Implementation:Speechbrain Speechbrain DynamicItemDataset From Csv
| Field | Value |
|---|---|
| Implementation Name | DynamicItemDataset_From_Csv |
| API Signature | DynamicItemDataset.from_csv(csv_path, replacements={}, dynamic_items=[], output_keys=[])
|
| Source File | speechbrain/dataio/dataset.py:L23 (class), L413-418 (from_csv classmethod) |
| Import | from speechbrain.dataio.dataset import DynamicItemDataset
|
| Type | API Doc |
| Related Principle | Principle:Speechbrain_Speechbrain_Dataset_Pipeline_Construction |
Description
DynamicItemDataset.from_csv() is a classmethod that creates a DynamicItemDataset from a CSV manifest file. The dataset provides a lazy computation pipeline: static data is loaded from CSV columns, and dynamic items (audio loading, tokenization, etc.) are computed on-the-fly based on declarative dependency specifications. Only the computations needed to produce the requested output keys are executed.
Inputs
| Parameter | Type | Default | Description |
|---|---|---|---|
csv_path |
str | (required) | Path to a CSV file produced by data preparation (e.g., the output of prepare_common_voice). The first column is used as the data point ID. Expected columns: ID, duration, wav, spk_id, wrd.
|
replacements |
dict | {} | String substitutions applied to all values in the CSV. Keys are substrings to find; values are replacement strings. Commonly used to resolve path placeholders (e.g., {"data_root": "/actual/data/path"}).
|
dynamic_items |
list | [] | List of dynamic item configurations. Each can be a DynamicItem object or a dict with keys "func", "takes", "provides". In practice, dynamic items are typically added after construction via add_dynamic_item().
|
output_keys |
list or dict | [] | Keys to include in the output when data points are fetched. Can be a list of strings or a dict mapping output names to internal keys. Typically set after construction via set_output_keys().
|
Outputs
Returns a DynamicItemDataset instance that:
- Implements the PyTorch
Datasetinterface (__len__,__getitem__) - When indexed, returns a dict containing only the requested output keys
- Lazily evaluates the computation pipeline to produce dynamic items on demand
Core Methods
add_dynamic_item(func, takes=None, provides=None)

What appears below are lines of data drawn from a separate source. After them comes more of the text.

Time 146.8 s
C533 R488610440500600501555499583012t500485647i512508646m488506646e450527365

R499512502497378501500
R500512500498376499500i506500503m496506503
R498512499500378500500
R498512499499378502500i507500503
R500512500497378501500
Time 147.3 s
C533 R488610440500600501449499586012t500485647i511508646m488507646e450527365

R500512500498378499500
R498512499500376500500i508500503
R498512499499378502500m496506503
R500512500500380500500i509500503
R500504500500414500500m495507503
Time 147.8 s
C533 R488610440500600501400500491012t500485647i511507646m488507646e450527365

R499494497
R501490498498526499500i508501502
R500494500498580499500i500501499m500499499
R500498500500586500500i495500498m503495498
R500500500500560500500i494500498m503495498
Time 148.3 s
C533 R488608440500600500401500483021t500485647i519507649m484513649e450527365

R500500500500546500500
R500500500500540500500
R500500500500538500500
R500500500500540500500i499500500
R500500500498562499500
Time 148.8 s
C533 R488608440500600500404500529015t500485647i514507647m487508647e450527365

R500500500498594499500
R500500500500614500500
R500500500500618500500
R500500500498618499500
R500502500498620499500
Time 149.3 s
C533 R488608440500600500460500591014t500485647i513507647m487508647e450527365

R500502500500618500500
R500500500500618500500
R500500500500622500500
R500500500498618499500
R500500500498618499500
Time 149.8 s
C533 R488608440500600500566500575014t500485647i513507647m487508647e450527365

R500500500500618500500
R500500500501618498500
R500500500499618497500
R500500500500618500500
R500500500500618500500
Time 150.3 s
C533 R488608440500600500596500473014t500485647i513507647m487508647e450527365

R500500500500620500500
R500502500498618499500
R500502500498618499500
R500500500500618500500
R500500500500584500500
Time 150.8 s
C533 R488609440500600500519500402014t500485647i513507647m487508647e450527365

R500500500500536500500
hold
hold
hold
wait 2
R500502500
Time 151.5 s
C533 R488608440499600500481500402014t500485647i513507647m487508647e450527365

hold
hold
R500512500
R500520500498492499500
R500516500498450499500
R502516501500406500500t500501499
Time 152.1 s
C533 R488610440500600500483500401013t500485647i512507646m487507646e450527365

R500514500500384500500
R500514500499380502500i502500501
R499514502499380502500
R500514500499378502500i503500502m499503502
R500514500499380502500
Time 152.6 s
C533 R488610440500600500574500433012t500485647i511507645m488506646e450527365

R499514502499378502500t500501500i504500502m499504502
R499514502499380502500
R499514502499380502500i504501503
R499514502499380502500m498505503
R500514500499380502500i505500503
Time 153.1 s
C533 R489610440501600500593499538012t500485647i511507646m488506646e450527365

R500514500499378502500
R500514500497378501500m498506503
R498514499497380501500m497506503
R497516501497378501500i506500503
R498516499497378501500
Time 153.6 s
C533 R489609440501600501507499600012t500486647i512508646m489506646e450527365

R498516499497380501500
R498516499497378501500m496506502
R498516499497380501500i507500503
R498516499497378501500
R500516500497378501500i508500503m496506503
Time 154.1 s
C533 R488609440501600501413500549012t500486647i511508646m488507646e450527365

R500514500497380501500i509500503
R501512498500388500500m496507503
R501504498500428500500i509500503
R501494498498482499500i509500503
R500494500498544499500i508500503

Registers a new dynamic item (computation step) with the dataset pipeline.
| Parameter | Type | Description |
|---|---|---|
func |
callable | A function or generator function that computes the dynamic item. If a generator, it yields multiple values corresponding to multiple provided keys. |
takes |
list or str | Key(s) of existing items (static CSV columns or other dynamic items) passed as positional arguments to func.
|
provides |
str or list | Key(s) that this dynamic item produces. If a list, func must be a generator yielding values in order.
|
set_output_keys(keys)
Sets which keys to include in the output dict when data points are fetched. Only computations needed to produce these keys are executed.
filtered_sorted(sort_key=None, key_max_value={}, reverse=False)
Returns a filtered and/or sorted version of the dataset that shares the underlying static data. Used for duration-based sorting and filtering.
Helper Module Functions
add_dynamic_item(datasets, func, takes, provides)
Convenience function that adds the same dynamic item to multiple datasets simultaneously.
from speechbrain.dataio.dataset import add_dynamic_item
add_dynamic_item(datasets, audio_pipeline)
set_output_keys(datasets, output_keys)
Convenience function that sets the same output keys on multiple datasets simultaneously.
from speechbrain.dataio.dataset import set_output_keys
set_output_keys(datasets, ["id", "sig", "tokens_bos", "tokens_eos", "tokens"])
Usage Example: Complete dataio_prepare Pattern
The following example shows the full pipeline construction pattern from the CTC ASR recipe (recipes/CommonVoice/ASR/CTC/train_with_wav2vec.py, lines 199-310):
import torch
import torchaudio
import speechbrain as sb
def dataio_prepare(hparams, tokenizer):
"""Prepare datasets with audio and text processing pipelines."""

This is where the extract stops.